命題82
「劣線分には,それに付加されて平方においてのみ全体と通約不可能で,全体と付加された線分でできた正方形の和を有理面積とし,それらによって囲まれた長方形の2倍を中項面積とするただ1つの線分がある」
ABを劣線分とし,BCがABに付加されたとする。
このとき,AC,CBは平方においてのみ通約不可能で,AC,CBでできた正方形の和を有理面積とし,AC,CBによって囲まれた長方形の2倍を中項面積とする線分である。
].76
AB上には,同じ条件を満たす線分が他にはない事を示す。
可能ならば,BDが付加されたとする。このとき,AD,DBは平方においてのみ通約不可能で,先に延べた条件を満たす線分である。
].76
AD,DBでできた正方形の和と,AC,CBでできた正方形の和との差は,AD,DBでできた長方形の2倍と,AC,CBでできた長方形の2倍との差に等しく,AD,DBでできた正方形の和と,AC,CBでできた正方形の和は有理面積である。
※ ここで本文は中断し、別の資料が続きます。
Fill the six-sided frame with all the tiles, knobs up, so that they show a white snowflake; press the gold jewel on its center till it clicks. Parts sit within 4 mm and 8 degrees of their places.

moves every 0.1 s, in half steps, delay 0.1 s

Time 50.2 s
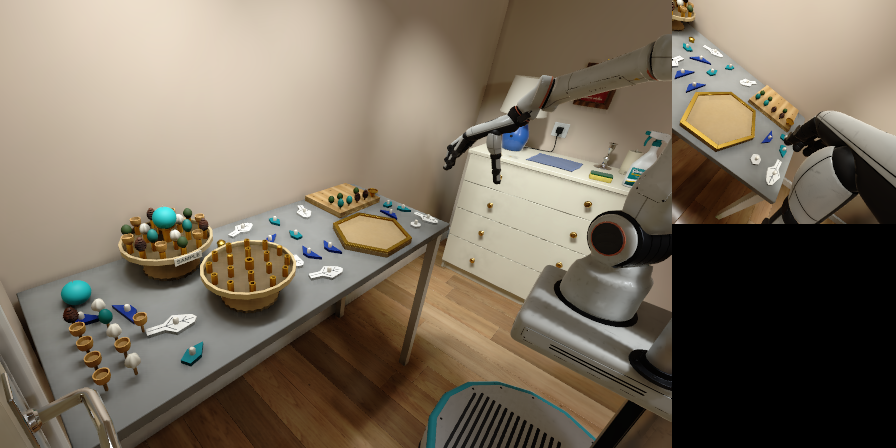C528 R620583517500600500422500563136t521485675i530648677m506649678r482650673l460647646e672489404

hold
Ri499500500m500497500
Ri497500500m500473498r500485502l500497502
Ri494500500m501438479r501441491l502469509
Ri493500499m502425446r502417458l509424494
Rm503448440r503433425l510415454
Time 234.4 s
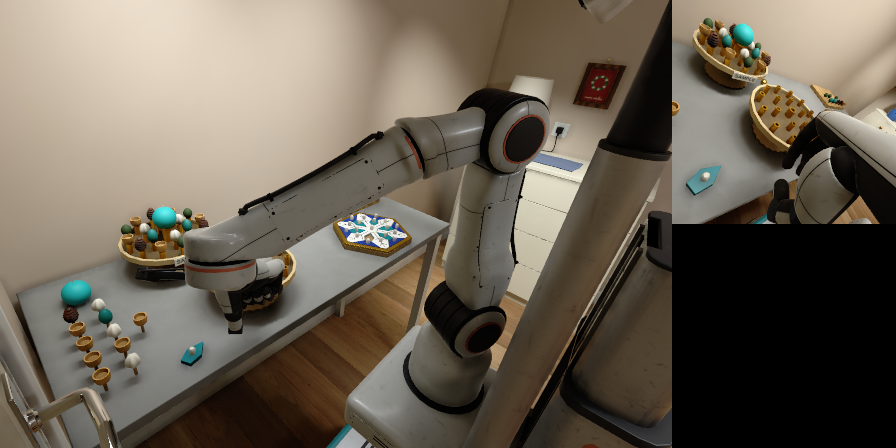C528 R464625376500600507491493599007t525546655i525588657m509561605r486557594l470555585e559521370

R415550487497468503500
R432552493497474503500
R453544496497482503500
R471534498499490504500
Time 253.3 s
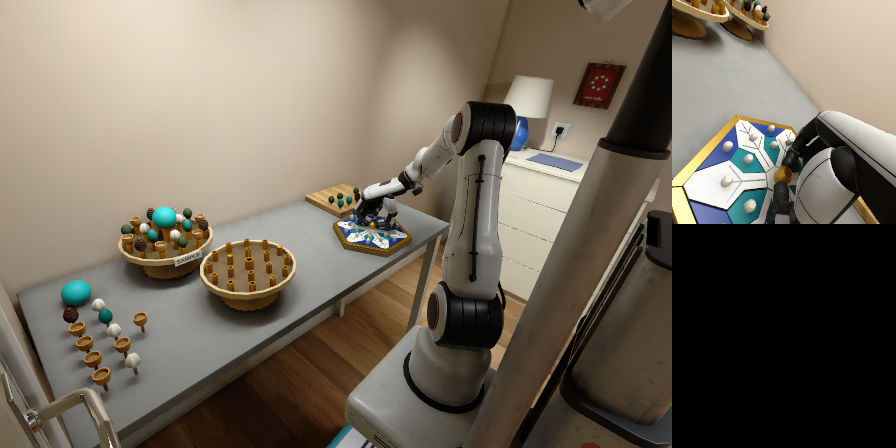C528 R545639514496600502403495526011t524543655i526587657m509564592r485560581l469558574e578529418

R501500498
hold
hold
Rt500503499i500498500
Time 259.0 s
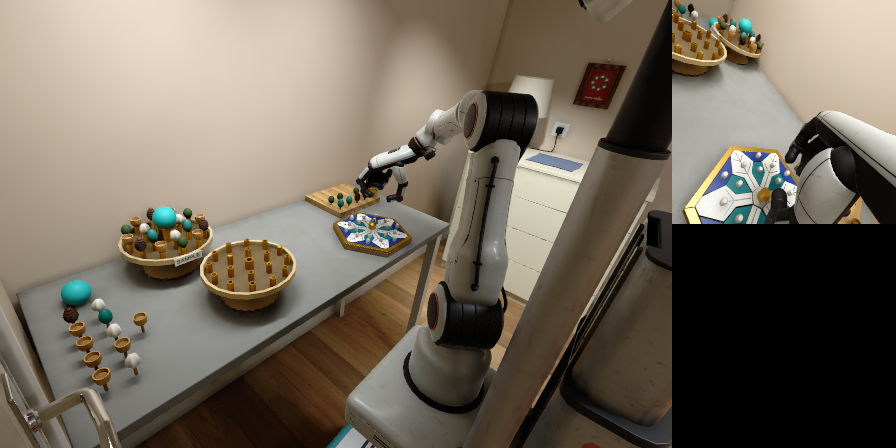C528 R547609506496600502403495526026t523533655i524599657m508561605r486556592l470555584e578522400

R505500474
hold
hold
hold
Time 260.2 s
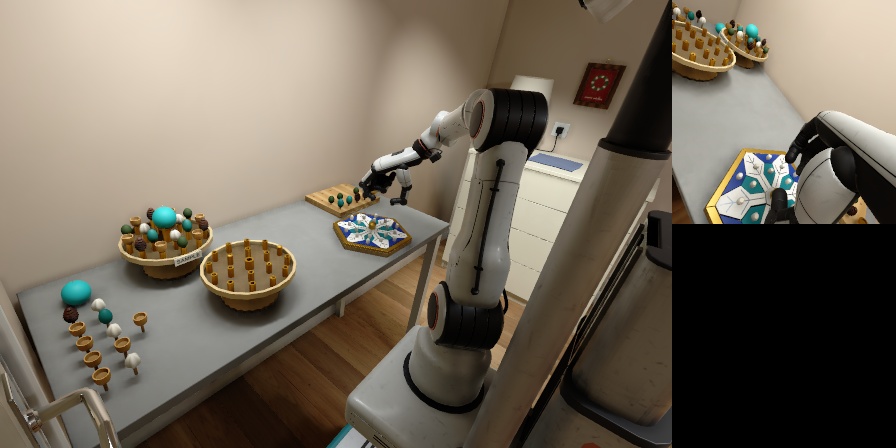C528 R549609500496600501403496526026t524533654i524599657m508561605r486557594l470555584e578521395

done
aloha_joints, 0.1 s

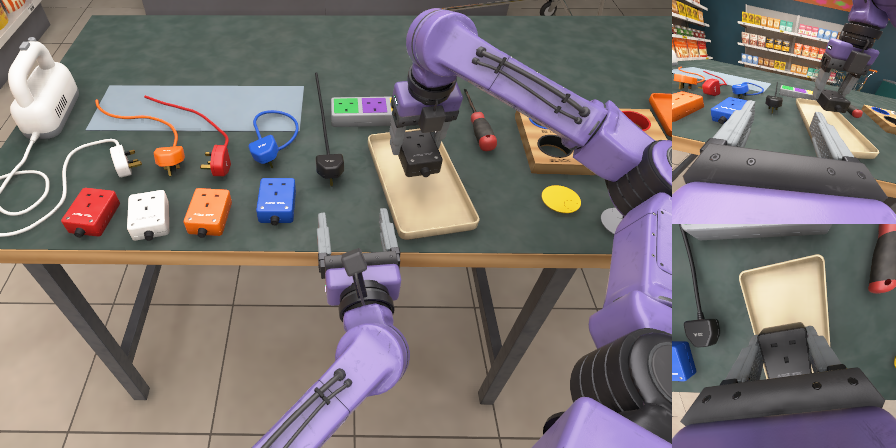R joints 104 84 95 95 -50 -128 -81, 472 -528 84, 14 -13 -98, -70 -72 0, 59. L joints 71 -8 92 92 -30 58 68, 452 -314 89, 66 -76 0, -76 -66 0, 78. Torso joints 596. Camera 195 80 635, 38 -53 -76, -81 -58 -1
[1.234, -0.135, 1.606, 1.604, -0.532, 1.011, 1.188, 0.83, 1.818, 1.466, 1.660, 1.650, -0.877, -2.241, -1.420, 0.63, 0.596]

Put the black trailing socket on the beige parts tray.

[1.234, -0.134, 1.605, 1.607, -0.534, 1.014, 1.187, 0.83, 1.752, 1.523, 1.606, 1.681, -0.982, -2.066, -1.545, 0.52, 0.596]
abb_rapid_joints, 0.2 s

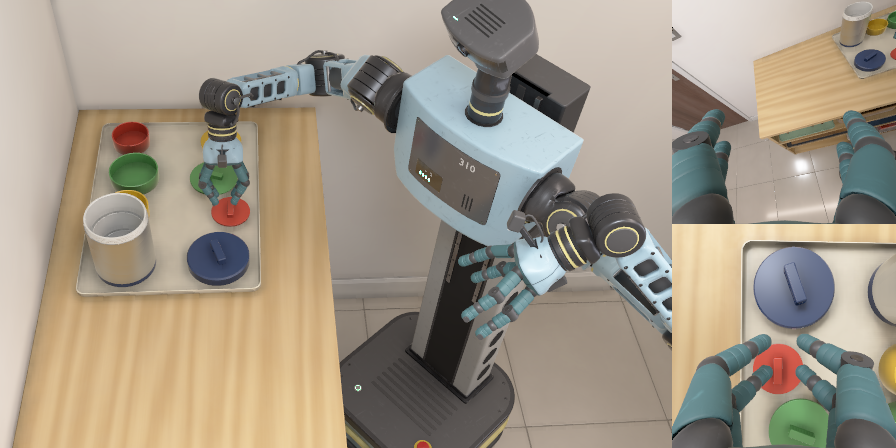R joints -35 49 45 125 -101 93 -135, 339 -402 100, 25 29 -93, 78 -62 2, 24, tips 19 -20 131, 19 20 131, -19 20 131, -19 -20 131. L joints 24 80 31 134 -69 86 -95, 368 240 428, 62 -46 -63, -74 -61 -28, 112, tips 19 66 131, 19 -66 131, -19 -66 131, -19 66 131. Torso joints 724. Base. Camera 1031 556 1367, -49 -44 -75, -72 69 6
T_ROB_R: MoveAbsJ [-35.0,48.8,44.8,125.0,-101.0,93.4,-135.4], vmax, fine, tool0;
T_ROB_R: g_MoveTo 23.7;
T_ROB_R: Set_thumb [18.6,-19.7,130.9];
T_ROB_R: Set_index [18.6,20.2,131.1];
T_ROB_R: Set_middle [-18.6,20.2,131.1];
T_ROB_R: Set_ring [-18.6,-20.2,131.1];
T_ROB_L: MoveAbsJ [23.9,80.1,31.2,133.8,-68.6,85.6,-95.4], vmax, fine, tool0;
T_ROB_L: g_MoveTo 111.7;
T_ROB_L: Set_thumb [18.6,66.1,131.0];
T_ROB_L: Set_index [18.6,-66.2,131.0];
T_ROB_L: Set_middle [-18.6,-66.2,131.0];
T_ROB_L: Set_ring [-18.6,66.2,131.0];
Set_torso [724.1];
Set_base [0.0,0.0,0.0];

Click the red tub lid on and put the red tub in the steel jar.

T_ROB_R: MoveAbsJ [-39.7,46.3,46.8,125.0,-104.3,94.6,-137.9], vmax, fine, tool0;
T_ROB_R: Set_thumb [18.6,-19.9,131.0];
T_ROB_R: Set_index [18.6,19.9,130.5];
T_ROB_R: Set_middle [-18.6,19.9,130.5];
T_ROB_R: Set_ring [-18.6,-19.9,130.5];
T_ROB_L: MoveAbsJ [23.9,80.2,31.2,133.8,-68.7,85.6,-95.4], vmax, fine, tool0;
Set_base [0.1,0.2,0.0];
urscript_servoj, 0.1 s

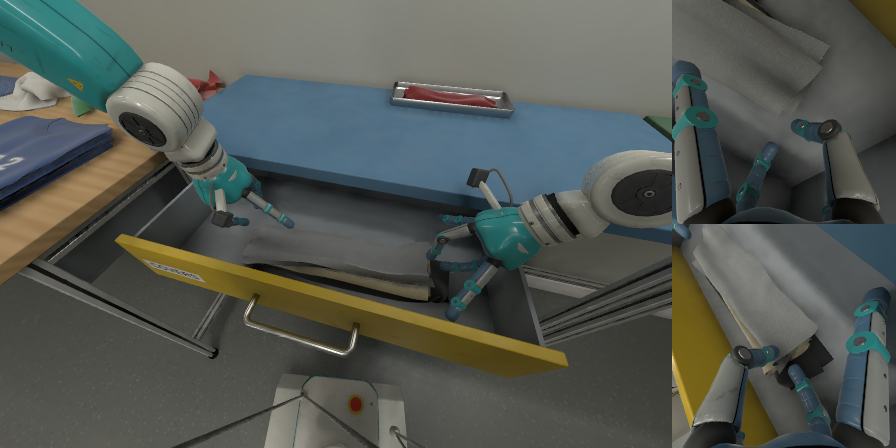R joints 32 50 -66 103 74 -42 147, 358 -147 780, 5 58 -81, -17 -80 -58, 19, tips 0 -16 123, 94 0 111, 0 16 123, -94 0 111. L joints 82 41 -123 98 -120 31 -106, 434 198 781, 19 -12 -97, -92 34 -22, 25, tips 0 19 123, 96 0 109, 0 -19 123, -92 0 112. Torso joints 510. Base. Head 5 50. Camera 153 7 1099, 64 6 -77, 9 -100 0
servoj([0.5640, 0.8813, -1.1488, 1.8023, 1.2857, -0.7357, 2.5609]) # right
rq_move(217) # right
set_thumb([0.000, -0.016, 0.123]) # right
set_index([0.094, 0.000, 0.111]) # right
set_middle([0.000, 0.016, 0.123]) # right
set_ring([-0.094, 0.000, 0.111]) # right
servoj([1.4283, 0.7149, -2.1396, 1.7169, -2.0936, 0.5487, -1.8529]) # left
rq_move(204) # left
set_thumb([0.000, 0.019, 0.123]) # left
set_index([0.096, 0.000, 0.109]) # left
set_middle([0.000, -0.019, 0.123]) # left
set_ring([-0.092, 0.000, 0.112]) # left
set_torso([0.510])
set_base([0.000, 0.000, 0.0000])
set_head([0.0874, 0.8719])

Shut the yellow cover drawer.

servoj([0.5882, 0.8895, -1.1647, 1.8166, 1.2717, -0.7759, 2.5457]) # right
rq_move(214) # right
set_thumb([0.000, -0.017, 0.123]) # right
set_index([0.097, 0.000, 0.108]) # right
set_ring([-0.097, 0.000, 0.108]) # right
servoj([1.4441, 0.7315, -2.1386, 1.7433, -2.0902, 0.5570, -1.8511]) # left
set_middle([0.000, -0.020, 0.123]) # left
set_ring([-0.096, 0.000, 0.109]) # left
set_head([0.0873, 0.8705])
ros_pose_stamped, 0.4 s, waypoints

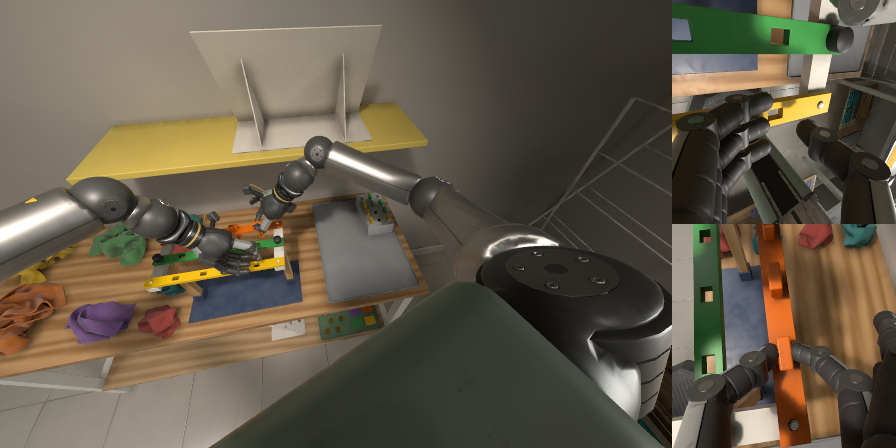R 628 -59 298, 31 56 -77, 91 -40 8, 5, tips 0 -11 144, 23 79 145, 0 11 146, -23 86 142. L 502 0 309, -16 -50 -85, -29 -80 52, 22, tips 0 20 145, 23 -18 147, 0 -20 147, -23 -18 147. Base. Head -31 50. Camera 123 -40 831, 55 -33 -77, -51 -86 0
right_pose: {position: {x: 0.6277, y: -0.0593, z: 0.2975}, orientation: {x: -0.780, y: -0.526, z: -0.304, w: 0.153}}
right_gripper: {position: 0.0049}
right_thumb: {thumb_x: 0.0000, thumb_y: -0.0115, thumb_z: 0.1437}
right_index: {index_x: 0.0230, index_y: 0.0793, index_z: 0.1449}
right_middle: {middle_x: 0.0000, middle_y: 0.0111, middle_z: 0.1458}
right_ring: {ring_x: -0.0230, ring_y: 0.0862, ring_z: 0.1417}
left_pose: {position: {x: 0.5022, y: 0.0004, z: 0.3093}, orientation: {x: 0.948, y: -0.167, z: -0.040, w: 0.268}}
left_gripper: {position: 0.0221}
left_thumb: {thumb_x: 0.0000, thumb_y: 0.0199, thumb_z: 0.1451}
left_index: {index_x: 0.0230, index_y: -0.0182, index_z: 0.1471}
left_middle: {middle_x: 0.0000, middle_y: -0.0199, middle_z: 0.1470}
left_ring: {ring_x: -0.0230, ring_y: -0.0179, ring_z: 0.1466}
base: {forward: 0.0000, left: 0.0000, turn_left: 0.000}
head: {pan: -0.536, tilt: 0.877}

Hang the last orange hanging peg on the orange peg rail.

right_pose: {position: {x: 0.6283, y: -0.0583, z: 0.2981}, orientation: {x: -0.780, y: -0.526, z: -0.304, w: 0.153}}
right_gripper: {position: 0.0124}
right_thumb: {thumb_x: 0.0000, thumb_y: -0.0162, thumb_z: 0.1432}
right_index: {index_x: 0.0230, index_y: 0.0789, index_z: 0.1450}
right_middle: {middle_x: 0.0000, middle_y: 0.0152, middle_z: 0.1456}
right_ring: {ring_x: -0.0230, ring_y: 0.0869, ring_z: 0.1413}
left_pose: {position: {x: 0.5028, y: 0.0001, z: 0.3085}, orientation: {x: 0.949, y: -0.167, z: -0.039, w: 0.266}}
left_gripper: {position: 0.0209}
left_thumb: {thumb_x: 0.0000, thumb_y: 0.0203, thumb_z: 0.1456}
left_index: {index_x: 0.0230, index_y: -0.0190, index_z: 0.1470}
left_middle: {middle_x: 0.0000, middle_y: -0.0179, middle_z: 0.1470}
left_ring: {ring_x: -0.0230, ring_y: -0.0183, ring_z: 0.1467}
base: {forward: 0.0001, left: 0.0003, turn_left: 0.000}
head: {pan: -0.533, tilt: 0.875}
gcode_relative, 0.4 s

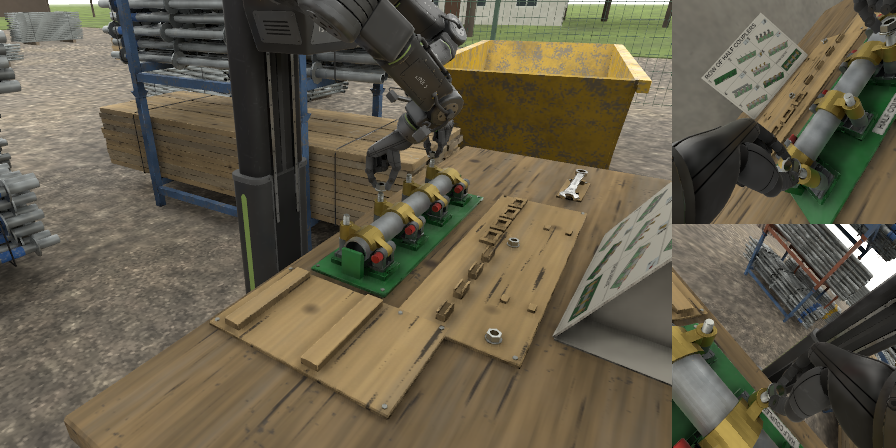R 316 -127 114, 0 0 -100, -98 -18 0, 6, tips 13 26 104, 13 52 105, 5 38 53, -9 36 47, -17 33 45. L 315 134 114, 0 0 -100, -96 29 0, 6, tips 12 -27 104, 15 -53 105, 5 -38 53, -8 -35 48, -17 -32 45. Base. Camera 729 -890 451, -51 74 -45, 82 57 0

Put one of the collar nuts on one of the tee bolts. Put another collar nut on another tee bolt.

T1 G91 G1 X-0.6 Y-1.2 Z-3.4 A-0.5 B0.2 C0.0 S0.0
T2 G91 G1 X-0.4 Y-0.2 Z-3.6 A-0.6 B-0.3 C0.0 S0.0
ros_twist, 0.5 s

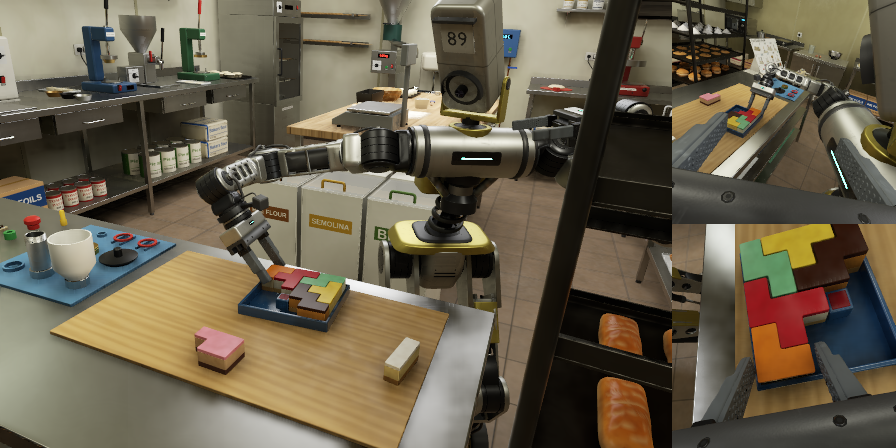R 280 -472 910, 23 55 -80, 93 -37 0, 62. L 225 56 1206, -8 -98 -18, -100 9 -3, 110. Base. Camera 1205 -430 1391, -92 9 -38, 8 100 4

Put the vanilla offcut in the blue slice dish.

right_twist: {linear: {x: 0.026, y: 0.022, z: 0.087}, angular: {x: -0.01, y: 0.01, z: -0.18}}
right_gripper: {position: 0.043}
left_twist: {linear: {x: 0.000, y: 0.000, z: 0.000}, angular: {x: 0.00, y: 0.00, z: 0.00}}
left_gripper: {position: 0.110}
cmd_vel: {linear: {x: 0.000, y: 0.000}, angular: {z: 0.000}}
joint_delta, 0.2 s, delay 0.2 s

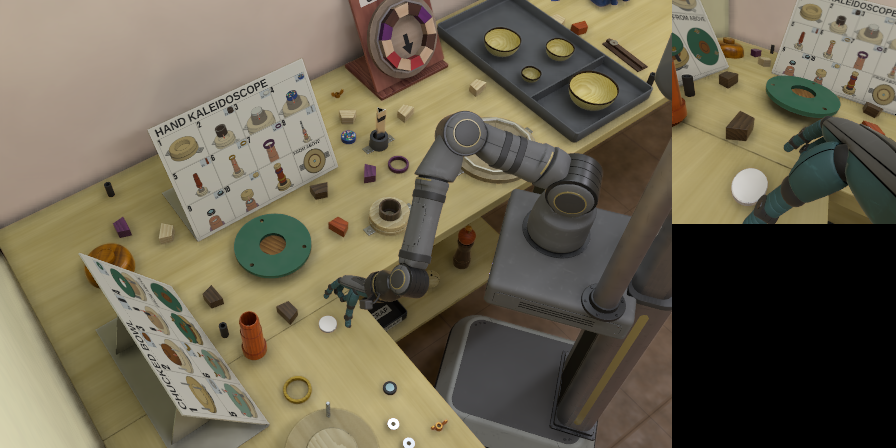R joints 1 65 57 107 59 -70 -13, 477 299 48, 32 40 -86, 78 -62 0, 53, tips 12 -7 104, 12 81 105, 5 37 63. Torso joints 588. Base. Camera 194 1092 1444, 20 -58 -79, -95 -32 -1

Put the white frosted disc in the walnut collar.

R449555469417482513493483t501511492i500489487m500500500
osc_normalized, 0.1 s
よって,AD,DBでできた長方形の2倍は,AC,CBでできた長方形の2倍より有理面積だけ大きい。これはその両方ともが中項面積なので,不可能である。
].26
よって,劣線分には,それに付加されて平方においてのみ全体と通約不可能で,全体と付加された線分でできた正方形の和を有理面積とし,それらによって囲まれた長方形の2倍を中項面積とするただ1つの線分がある。